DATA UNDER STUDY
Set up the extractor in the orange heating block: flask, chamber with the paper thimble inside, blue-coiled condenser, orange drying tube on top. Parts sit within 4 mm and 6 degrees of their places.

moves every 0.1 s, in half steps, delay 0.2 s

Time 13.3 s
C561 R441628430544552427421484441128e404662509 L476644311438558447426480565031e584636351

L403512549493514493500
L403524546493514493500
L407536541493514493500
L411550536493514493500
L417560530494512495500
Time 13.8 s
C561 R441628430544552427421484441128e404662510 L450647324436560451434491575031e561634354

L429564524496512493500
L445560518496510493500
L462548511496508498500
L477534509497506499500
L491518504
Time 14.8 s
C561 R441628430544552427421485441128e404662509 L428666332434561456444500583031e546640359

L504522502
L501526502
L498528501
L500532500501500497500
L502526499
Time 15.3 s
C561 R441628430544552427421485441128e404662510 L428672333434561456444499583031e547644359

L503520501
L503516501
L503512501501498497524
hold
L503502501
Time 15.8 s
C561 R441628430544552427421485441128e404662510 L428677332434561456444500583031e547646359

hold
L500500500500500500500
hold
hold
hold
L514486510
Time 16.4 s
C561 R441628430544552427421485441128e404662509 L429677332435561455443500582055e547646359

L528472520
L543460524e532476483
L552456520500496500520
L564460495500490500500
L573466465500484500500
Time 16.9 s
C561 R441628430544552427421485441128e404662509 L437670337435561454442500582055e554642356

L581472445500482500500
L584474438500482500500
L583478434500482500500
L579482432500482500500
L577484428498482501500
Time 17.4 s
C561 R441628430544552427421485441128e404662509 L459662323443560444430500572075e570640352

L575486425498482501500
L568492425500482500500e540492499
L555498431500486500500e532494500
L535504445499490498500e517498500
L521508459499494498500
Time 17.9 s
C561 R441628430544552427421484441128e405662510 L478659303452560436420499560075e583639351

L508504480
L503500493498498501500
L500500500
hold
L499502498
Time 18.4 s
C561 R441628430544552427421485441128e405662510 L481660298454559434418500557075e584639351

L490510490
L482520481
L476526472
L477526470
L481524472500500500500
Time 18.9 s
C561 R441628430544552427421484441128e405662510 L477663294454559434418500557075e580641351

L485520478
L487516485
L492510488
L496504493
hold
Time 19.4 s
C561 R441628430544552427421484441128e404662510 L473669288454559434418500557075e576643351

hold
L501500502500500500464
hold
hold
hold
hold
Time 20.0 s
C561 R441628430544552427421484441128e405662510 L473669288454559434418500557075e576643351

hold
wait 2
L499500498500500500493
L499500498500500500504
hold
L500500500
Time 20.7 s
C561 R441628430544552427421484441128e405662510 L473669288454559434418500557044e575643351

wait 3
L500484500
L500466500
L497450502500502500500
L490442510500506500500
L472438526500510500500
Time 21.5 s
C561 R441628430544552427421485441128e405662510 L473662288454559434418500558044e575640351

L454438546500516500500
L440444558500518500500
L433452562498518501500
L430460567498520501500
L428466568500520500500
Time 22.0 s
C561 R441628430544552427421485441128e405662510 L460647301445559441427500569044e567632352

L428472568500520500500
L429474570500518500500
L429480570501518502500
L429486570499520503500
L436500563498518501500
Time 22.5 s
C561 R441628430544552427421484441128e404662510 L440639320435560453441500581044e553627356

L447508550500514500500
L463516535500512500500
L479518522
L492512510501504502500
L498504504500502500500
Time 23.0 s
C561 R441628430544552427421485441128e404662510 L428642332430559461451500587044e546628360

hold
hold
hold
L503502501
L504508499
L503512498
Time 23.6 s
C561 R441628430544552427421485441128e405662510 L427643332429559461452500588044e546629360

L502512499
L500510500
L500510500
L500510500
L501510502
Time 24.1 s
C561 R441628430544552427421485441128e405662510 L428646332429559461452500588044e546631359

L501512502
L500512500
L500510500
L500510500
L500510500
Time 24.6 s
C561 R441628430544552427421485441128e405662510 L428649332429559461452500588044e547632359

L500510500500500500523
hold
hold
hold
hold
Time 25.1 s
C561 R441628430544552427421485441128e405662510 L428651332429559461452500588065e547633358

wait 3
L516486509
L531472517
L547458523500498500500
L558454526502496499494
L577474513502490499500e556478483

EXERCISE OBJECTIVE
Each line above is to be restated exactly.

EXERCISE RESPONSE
Set up the extractor in the orange heating block: flask, chamber with the paper thimble inside, blue-coiled condenser, orange drying tube on top. Parts sit within 4 mm and 6 degrees of their places.

moves every 0.1 s, in half steps, delay 0.2 s

Time 13.3 s
C561 R441628430544552427421484441128e404662509 L476644311438558447426480565031e584636351

L403512549493514493500
L403524546493514493500
L407536541493514493500
L411550536493514493500
L417560530494512495500
Time 13.8 s
C561 R441628430544552427421484441128e404662510 L450647324436560451434491575031e561634354

L429564524496512493500
L445560518496510493500
L462548511496508498500
L477534509497506499500
L491518504
Time 14.8 s
C561 R441628430544552427421485441128e404662509 L428666332434561456444500583031e546640359

L504522502
L501526502
L498528501
L500532500501500497500
L502526499
Time 15.3 s
C561 R441628430544552427421485441128e404662510 L428672333434561456444499583031e547644359

L503520501
L503516501
L503512501501498497524
hold
L503502501
Time 15.8 s
C561 R441628430544552427421485441128e404662510 L428677332434561456444500583031e547646359

hold
L500500500500500500500
hold
hold
hold
L514486510
Time 16.4 s
C561 R441628430544552427421485441128e404662509 L429677332435561455443500582055e547646359

L528472520
L543460524e532476483
L552456520500496500520
L564460495500490500500
L573466465500484500500
Time 16.9 s
C561 R441628430544552427421485441128e404662509 L437670337435561454442500582055e554642356

L581472445500482500500
L584474438500482500500
L583478434500482500500
L579482432500482500500
L577484428498482501500
Time 17.4 s
C561 R441628430544552427421485441128e404662509 L459662323443560444430500572075e570640352

L575486425498482501500
L568492425500482500500e540492499
L555498431500486500500e532494500
L535504445499490498500e517498500
L521508459499494498500
Time 17.9 s
C561 R441628430544552427421484441128e405662510 L478659303452560436420499560075e583639351

L508504480
L503500493498498501500
L500500500
hold
L499502498
Time 18.4 s
C561 R441628430544552427421485441128e405662510 L481660298454559434418500557075e584639351

L490510490
L482520481
L476526472
L477526470
L481524472500500500500
Time 18.9 s
C561 R441628430544552427421484441128e405662510 L477663294454559434418500557075e580641351

L485520478
L487516485
L492510488
L496504493
hold
Time 19.4 s
C561 R441628430544552427421484441128e404662510 L473669288454559434418500557075e576643351

hold
L501500502500500500464
hold
hold
hold
hold
Time 20.0 s
C561 R441628430544552427421484441128e405662510 L473669288454559434418500557075e576643351

hold
wait 2
L499500498500500500493
L499500498500500500504
hold
L500500500
Time 20.7 s
C561 R441628430544552427421484441128e405662510 L473669288454559434418500557044e575643351

wait 3
L500484500
L500466500
L497450502500502500500
L490442510500506500500
L472438526500510500500
Time 21.5 s
C561 R441628430544552427421485441128e405662510 L473662288454559434418500558044e575640351

L454438546500516500500
L440444558500518500500
L433452562498518501500
L430460567498520501500
L428466568500520500500
Time 22.0 s
C561 R441628430544552427421485441128e405662510 L460647301445559441427500569044e567632352

L428472568500520500500
L429474570500518500500
L429480570501518502500
L429486570499520503500
L436500563498518501500
Time 22.5 s
C561 R441628430544552427421484441128e404662510 L440639320435560453441500581044e553627356

L447508550500514500500
L463516535500512500500
L479518522
L492512510501504502500
L498504504500502500500
Time 23.0 s
C561 R441628430544552427421485441128e404662510 L428642332430559461451500587044e546628360

hold
hold
hold
L503502501
L504508499
L503512498
Time 23.6 s
C561 R441628430544552427421485441128e405662510 L427643332429559461452500588044e546629360

L502512499
L500510500
L500510500
L500510500
L501510502
Time 24.1 s
C561 R441628430544552427421485441128e405662510 L428646332429559461452500588044e546631359

L501512502
L500512500
L500510500
L500510500
L500510500
Time 24.6 s
C561 R441628430544552427421485441128e405662510 L428649332429559461452500588044e547632359

L500510500500500500523
hold
hold
hold
hold
Time 25.1 s
C561 R441628430544552427421485441128e405662510 L428651332429559461452500588065e547633358

wait 3
L516486509
L531472517
L547458523500498500500
L558454526502496499494
L577474513502490499500e556478483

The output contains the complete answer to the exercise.